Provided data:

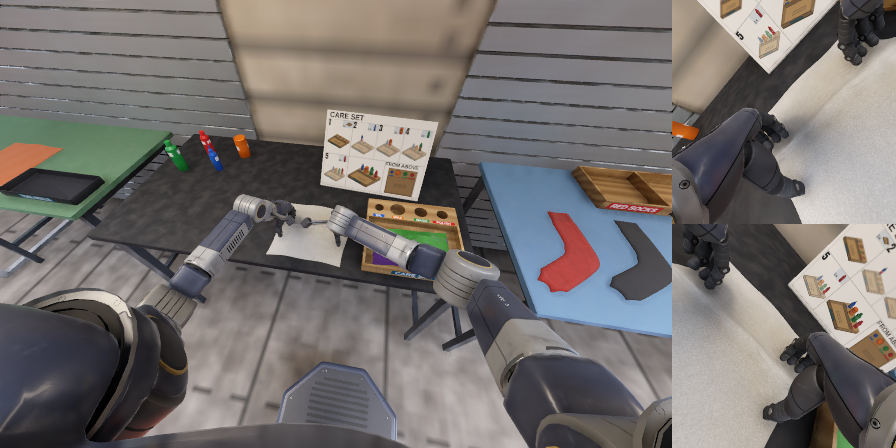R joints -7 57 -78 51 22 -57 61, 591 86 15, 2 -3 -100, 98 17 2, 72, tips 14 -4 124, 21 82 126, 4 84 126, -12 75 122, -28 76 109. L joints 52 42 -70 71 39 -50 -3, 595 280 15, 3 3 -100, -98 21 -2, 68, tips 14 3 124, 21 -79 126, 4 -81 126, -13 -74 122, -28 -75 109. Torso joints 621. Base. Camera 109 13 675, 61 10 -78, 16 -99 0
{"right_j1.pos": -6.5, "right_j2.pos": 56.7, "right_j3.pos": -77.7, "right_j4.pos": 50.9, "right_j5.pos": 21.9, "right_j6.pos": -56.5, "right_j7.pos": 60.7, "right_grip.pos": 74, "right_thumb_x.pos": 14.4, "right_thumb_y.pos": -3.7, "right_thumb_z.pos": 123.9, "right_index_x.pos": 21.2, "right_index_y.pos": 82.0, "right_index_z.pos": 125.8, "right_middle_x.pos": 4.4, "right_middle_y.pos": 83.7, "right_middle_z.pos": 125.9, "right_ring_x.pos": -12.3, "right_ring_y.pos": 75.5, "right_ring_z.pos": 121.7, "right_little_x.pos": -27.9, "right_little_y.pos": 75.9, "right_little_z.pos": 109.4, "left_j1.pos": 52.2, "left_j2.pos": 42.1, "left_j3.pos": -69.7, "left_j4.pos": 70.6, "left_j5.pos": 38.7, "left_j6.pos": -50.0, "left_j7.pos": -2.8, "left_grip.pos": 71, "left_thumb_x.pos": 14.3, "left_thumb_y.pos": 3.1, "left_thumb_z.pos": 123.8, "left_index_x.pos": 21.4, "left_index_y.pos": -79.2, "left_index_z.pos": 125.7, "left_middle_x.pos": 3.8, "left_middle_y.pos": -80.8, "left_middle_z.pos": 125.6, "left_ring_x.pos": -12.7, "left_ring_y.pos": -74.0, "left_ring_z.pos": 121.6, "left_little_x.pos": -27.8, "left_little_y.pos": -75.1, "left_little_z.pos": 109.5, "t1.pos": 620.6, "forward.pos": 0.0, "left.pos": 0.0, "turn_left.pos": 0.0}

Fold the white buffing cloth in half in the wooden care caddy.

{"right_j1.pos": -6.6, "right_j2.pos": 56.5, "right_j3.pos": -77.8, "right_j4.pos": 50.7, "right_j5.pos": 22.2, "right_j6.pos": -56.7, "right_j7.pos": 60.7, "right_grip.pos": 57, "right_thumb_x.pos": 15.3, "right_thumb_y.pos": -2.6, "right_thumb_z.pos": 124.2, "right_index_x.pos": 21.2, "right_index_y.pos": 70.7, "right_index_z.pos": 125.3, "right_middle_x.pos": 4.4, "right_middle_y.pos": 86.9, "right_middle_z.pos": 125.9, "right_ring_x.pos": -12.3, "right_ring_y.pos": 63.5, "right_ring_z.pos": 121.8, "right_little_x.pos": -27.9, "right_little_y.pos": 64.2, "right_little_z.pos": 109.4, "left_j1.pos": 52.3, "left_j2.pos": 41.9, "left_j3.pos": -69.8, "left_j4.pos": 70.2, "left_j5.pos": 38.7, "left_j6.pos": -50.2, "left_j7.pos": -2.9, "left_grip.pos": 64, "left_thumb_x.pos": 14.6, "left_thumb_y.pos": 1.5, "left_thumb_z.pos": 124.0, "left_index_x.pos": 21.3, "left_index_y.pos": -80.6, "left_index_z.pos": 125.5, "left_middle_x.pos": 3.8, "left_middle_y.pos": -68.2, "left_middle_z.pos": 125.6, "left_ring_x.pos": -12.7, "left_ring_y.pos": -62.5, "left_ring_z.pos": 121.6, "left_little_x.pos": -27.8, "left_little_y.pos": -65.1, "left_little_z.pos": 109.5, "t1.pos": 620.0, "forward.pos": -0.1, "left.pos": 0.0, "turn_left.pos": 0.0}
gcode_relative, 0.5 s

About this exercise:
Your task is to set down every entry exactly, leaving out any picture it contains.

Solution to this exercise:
R joints -7 57 -78 51 22 -57 61, 591 86 15, 2 -3 -100, 98 17 2, 72, tips 14 -4 124, 21 82 126, 4 84 126, -12 75 122, -28 76 109. L joints 52 42 -70 71 39 -50 -3, 595 280 15, 3 3 -100, -98 21 -2, 68, tips 14 3 124, 21 -79 126, 4 -81 126, -13 -74 122, -28 -75 109. Torso joints 621. Base. Camera 109 13 675, 61 10 -78, 16 -99 0
{"right_j1.pos": -6.5, "right_j2.pos": 56.7, "right_j3.pos": -77.7, "right_j4.pos": 50.9, "right_j5.pos": 21.9, "right_j6.pos": -56.5, "right_j7.pos": 60.7, "right_grip.pos": 74, "right_thumb_x.pos": 14.4, "right_thumb_y.pos": -3.7, "right_thumb_z.pos": 123.9, "right_index_x.pos": 21.2, "right_index_y.pos": 82.0, "right_index_z.pos": 125.8, "right_middle_x.pos": 4.4, "right_middle_y.pos": 83.7, "right_middle_z.pos": 125.9, "right_ring_x.pos": -12.3, "right_ring_y.pos": 75.5, "right_ring_z.pos": 121.7, "right_little_x.pos": -27.9, "right_little_y.pos": 75.9, "right_little_z.pos": 109.4, "left_j1.pos": 52.2, "left_j2.pos": 42.1, "left_j3.pos": -69.7, "left_j4.pos": 70.6, "left_j5.pos": 38.7, "left_j6.pos": -50.0, "left_j7.pos": -2.8, "left_grip.pos": 71, "left_thumb_x.pos": 14.3, "left_thumb_y.pos": 3.1, "left_thumb_z.pos": 123.8, "left_index_x.pos": 21.4, "left_index_y.pos": -79.2, "left_index_z.pos": 125.7, "left_middle_x.pos": 3.8, "left_middle_y.pos": -80.8, "left_middle_z.pos": 125.6, "left_ring_x.pos": -12.7, "left_ring_y.pos": -74.0, "left_ring_z.pos": 121.6, "left_little_x.pos": -27.8, "left_little_y.pos": -75.1, "left_little_z.pos": 109.5, "t1.pos": 620.6, "forward.pos": 0.0, "left.pos": 0.0, "turn_left.pos": 0.0}

Fold the white buffing cloth in half in the wooden care caddy.

{"right_j1.pos": -6.6, "right_j2.pos": 56.5, "right_j3.pos": -77.8, "right_j4.pos": 50.7, "right_j5.pos": 22.2, "right_j6.pos": -56.7, "right_j7.pos": 60.7, "right_grip.pos": 57, "right_thumb_x.pos": 15.3, "right_thumb_y.pos": -2.6, "right_thumb_z.pos": 124.2, "right_index_x.pos": 21.2, "right_index_y.pos": 70.7, "right_index_z.pos": 125.3, "right_middle_x.pos": 4.4, "right_middle_y.pos": 86.9, "right_middle_z.pos": 125.9, "right_ring_x.pos": -12.3, "right_ring_y.pos": 63.5, "right_ring_z.pos": 121.8, "right_little_x.pos": -27.9, "right_little_y.pos": 64.2, "right_little_z.pos": 109.4, "left_j1.pos": 52.3, "left_j2.pos": 41.9, "left_j3.pos": -69.8, "left_j4.pos": 70.2, "left_j5.pos": 38.7, "left_j6.pos": -50.2, "left_j7.pos": -2.9, "left_grip.pos": 64, "left_thumb_x.pos": 14.6, "left_thumb_y.pos": 1.5, "left_thumb_z.pos": 124.0, "left_index_x.pos": 21.3, "left_index_y.pos": -80.6, "left_index_z.pos": 125.5, "left_middle_x.pos": 3.8, "left_middle_y.pos": -68.2, "left_middle_z.pos": 125.6, "left_ring_x.pos": -12.7, "left_ring_y.pos": -62.5, "left_ring_z.pos": 121.6, "left_little_x.pos": -27.8, "left_little_y.pos": -65.1, "left_little_z.pos": 109.5, "t1.pos": 620.0, "forward.pos": -0.1, "left.pos": 0.0, "turn_left.pos": 0.0}
gcode_relative, 0.5 s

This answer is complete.